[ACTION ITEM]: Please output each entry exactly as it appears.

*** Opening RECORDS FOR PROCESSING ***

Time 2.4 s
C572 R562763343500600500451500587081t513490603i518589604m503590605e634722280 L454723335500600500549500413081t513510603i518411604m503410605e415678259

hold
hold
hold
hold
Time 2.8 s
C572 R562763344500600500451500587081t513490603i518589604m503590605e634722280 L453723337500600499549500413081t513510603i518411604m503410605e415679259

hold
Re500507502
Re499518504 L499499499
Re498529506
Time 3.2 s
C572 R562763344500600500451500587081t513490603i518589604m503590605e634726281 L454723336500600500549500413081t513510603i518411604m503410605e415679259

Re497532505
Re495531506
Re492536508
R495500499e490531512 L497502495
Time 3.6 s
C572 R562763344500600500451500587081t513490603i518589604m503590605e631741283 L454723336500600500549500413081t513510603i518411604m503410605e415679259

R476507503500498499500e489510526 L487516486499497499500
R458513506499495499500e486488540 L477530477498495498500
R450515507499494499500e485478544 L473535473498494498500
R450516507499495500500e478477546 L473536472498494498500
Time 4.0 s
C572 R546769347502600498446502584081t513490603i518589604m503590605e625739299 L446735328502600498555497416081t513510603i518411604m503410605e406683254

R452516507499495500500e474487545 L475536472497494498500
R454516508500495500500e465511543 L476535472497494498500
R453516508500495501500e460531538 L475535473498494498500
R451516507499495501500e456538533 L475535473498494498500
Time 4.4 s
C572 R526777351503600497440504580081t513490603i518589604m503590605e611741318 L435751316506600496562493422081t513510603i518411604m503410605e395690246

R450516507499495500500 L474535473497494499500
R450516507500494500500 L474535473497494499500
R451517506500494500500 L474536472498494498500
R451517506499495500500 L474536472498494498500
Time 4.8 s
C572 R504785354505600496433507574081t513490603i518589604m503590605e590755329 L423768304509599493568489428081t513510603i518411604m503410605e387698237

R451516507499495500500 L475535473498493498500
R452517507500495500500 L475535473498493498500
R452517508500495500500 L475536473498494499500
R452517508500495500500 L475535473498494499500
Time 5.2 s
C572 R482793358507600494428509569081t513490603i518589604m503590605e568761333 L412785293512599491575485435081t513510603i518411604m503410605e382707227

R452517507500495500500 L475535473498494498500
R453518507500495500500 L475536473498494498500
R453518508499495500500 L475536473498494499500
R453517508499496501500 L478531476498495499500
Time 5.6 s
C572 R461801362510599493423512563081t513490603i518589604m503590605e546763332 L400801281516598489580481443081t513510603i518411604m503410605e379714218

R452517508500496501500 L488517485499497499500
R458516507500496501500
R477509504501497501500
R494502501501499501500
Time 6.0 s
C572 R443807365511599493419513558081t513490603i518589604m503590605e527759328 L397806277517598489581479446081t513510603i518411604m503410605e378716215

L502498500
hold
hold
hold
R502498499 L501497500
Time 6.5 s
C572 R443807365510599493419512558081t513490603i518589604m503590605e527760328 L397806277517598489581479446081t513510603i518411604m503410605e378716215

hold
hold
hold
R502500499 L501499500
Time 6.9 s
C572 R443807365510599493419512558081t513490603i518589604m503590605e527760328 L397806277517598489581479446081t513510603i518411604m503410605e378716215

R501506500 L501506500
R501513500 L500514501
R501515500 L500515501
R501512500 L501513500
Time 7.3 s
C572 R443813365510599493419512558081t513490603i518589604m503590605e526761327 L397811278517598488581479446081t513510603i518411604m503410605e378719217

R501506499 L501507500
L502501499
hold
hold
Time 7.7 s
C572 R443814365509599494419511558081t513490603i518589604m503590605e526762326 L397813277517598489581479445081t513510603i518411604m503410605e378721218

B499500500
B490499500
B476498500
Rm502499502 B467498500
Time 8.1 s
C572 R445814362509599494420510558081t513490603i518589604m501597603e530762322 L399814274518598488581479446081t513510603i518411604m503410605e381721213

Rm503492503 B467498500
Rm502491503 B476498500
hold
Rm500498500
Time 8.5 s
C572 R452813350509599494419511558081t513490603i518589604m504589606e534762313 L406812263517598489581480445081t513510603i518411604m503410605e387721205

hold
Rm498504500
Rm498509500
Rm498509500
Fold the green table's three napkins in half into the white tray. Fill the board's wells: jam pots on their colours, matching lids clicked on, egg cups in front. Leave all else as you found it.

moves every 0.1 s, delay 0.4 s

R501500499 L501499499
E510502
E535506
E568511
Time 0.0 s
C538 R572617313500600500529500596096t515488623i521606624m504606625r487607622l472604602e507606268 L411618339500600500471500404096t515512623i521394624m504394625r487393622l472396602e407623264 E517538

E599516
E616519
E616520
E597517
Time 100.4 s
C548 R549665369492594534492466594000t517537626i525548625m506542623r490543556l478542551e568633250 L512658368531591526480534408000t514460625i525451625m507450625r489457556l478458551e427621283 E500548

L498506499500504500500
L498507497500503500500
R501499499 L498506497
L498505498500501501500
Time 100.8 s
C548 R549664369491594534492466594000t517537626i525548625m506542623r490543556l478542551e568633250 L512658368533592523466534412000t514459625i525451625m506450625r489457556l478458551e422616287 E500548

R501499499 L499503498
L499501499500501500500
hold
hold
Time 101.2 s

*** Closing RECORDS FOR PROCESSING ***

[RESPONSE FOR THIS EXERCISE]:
Time 2.4 s
C572 R562763343500600500451500587081t513490603i518589604m503590605e634722280 L454723335500600500549500413081t513510603i518411604m503410605e415678259

hold
hold
hold
hold
Time 2.8 s
C572 R562763344500600500451500587081t513490603i518589604m503590605e634722280 L453723337500600499549500413081t513510603i518411604m503410605e415679259

hold
Re500507502
Re499518504 L499499499
Re498529506
Time 3.2 s
C572 R562763344500600500451500587081t513490603i518589604m503590605e634726281 L454723336500600500549500413081t513510603i518411604m503410605e415679259

Re497532505
Re495531506
Re492536508
R495500499e490531512 L497502495
Time 3.6 s
C572 R562763344500600500451500587081t513490603i518589604m503590605e631741283 L454723336500600500549500413081t513510603i518411604m503410605e415679259

R476507503500498499500e489510526 L487516486499497499500
R458513506499495499500e486488540 L477530477498495498500
R450515507499494499500e485478544 L473535473498494498500
R450516507499495500500e478477546 L473536472498494498500
Time 4.0 s
C572 R546769347502600498446502584081t513490603i518589604m503590605e625739299 L446735328502600498555497416081t513510603i518411604m503410605e406683254

R452516507499495500500e474487545 L475536472497494498500
R454516508500495500500e465511543 L476535472497494498500
R453516508500495501500e460531538 L475535473498494498500
R451516507499495501500e456538533 L475535473498494498500
Time 4.4 s
C572 R526777351503600497440504580081t513490603i518589604m503590605e611741318 L435751316506600496562493422081t513510603i518411604m503410605e395690246

R450516507499495500500 L474535473497494499500
R450516507500494500500 L474535473497494499500
R451517506500494500500 L474536472498494498500
R451517506499495500500 L474536472498494498500
Time 4.8 s
C572 R504785354505600496433507574081t513490603i518589604m503590605e590755329 L423768304509599493568489428081t513510603i518411604m503410605e387698237

R451516507499495500500 L475535473498493498500
R452517507500495500500 L475535473498493498500
R452517508500495500500 L475536473498494499500
R452517508500495500500 L475535473498494499500
Time 5.2 s
C572 R482793358507600494428509569081t513490603i518589604m503590605e568761333 L412785293512599491575485435081t513510603i518411604m503410605e382707227

R452517507500495500500 L475535473498494498500
R453518507500495500500 L475536473498494498500
R453518508499495500500 L475536473498494499500
R453517508499496501500 L478531476498495499500
Time 5.6 s
C572 R461801362510599493423512563081t513490603i518589604m503590605e546763332 L400801281516598489580481443081t513510603i518411604m503410605e379714218

R452517508500496501500 L488517485499497499500
R458516507500496501500
R477509504501497501500
R494502501501499501500
Time 6.0 s
C572 R443807365511599493419513558081t513490603i518589604m503590605e527759328 L397806277517598489581479446081t513510603i518411604m503410605e378716215

L502498500
hold
hold
hold
R502498499 L501497500
Time 6.5 s
C572 R443807365510599493419512558081t513490603i518589604m503590605e527760328 L397806277517598489581479446081t513510603i518411604m503410605e378716215

hold
hold
hold
R502500499 L501499500
Time 6.9 s
C572 R443807365510599493419512558081t513490603i518589604m503590605e527760328 L397806277517598489581479446081t513510603i518411604m503410605e378716215

R501506500 L501506500
R501513500 L500514501
R501515500 L500515501
R501512500 L501513500
Time 7.3 s
C572 R443813365510599493419512558081t513490603i518589604m503590605e526761327 L397811278517598488581479446081t513510603i518411604m503410605e378719217

R501506499 L501507500
L502501499
hold
hold
Time 7.7 s
C572 R443814365509599494419511558081t513490603i518589604m503590605e526762326 L397813277517598489581479445081t513510603i518411604m503410605e378721218

B499500500
B490499500
B476498500
Rm502499502 B467498500
Time 8.1 s
C572 R445814362509599494420510558081t513490603i518589604m501597603e530762322 L399814274518598488581479446081t513510603i518411604m503410605e381721213

Rm503492503 B467498500
Rm502491503 B476498500
hold
Rm500498500
Time 8.5 s
C572 R452813350509599494419511558081t513490603i518589604m504589606e534762313 L406812263517598489581480445081t513510603i518411604m503410605e387721205

hold
Rm498504500
Rm498509500
Rm498509500
Fold the green table's three napkins in half into the white tray. Fill the board's wells: jam pots on their colours, matching lids clicked on, egg cups in front. Leave all else as you found it.

moves every 0.1 s, delay 0.4 s

R501500499 L501499499
E510502
E535506
E568511
Time 0.0 s
C538 R572617313500600500529500596096t515488623i521606624m504606625r487607622l472604602e507606268 L411618339500600500471500404096t515512623i521394624m504394625r487393622l472396602e407623264 E517538

E599516
E616519
E616520
E597517
Time 100.4 s
C548 R549665369492594534492466594000t517537626i525548625m506542623r490543556l478542551e568633250 L512658368531591526480534408000t514460625i525451625m507450625r489457556l478458551e427621283 E500548

L498506499500504500500
L498507497500503500500
R501499499 L498506497
L498505498500501501500
Time 100.8 s
C548 R549664369491594534492466594000t517537626i525548625m506542623r490543556l478542551e568633250 L512658368533592523466534412000t514459625i525451625m506450625r489457556l478458551e422616287 E500548

R501499499 L499503498
L499501499500501500500
hold
hold
Time 101.2 s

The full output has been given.